The tragedy in Connecticut is utterly unfathomable and one where all the answers may never come. We understand the drive to “get to the bottom of it”, but in doing so, many of you are creating another class of victims. People who are already stigmatized. People who fight on a regular basis to be accepted and understood for who they are, but will live most of their lives being misunderstood much of the time. These people eat, sleep – and even have dreams and ambition – just like you and me. And they hurt when others speak wrongly of them – just like you and me.
And you did the same thing back in July, rushing to use the same label on that suspect, and I still can’t find any definitive proof that he has what you claim this new shooter to have.
But you’ve hurt a certain class of people – again.
These fellow human beings are those who just happen to have an Autism Spectrum Disorder. Most of these individuals will never harm anyone. Ever. And they have diverse personalities just like everyone else.
As a speaker and author on Asperger’s Syndrome, I am utterly disgusted that “autism” or “autistic” is one of the very first words many of you have chosen to use to describe who the shooter was. And that diagnosis is not even known at this point to be fact, am I right? And even if it becomes fact that he is on the autism spectrum, it does not mean that autism is the cause of his act. Not. One. Bit.
Let’s set one myth straight; that those with autism cannot empathize. In most circles it is better stated that many of these individuals appear to lack empathy. Leaving out the words “appear to” is irresponsible reporting. Ask any mom of a child with Asperger’s if they’ve ever cried or felt sad, and they’ll answer you. The fact that they may not communicate empathy in a way that you or I do does not mean they lack that very same capability. But many of your peers are wielding that sword to “prove” autism coupled with that purported autistic trait is part of a suspected motive for such atrocious behavior, no?

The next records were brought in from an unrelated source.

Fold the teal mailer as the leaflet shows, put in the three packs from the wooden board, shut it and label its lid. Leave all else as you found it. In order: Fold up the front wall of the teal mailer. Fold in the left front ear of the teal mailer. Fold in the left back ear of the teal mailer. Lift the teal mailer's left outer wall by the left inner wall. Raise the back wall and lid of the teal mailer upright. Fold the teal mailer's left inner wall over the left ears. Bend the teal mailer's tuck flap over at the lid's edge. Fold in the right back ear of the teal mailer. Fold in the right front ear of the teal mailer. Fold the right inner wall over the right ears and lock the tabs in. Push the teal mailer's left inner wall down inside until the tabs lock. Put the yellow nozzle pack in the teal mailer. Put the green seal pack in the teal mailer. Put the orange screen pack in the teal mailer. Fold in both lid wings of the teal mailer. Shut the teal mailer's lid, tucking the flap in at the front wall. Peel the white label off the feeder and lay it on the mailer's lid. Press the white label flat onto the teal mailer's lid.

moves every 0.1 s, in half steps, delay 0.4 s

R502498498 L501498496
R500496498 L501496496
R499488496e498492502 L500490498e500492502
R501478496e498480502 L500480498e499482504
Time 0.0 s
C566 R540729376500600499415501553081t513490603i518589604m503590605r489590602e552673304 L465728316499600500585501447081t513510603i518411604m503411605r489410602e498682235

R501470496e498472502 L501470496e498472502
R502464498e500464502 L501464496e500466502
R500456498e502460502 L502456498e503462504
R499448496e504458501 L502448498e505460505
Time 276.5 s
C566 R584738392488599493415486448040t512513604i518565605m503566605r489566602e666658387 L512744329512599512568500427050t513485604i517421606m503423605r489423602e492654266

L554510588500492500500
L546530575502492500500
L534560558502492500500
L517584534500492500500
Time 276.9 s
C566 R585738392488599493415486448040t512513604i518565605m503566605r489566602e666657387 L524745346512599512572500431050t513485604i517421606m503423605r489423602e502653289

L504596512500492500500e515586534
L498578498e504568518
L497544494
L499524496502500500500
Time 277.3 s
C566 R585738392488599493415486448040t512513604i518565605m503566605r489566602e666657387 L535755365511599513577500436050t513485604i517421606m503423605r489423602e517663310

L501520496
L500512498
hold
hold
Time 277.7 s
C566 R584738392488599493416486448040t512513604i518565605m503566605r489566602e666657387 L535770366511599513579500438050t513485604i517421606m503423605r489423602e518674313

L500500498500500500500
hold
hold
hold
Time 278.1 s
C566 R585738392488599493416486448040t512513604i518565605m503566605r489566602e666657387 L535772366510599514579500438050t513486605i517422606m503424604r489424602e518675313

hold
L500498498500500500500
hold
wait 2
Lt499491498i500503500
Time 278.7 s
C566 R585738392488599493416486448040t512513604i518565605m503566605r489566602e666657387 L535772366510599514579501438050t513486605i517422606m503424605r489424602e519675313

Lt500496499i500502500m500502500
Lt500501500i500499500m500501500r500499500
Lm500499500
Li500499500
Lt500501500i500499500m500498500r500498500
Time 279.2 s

Look at empathy from another angle. The famous photo of a young woman in what has to be one of the most personal, gut wrenching, life altering moments of her life has now become emblematic of the ghastly event. Did you ask her permission to invade her privacy like that? Did you or your peers display an ounce of empathy in blasting that photo all over the world? If she gave permission, that is one thing, but my studies in Communications in college leave to believe you didn’t. That you hunted down an image of raw emotion to represent and induce the same in the reader.
And you were anything but empathetic in doing so.
Please, let these hurting families have space and time to grieve and attempt to heal.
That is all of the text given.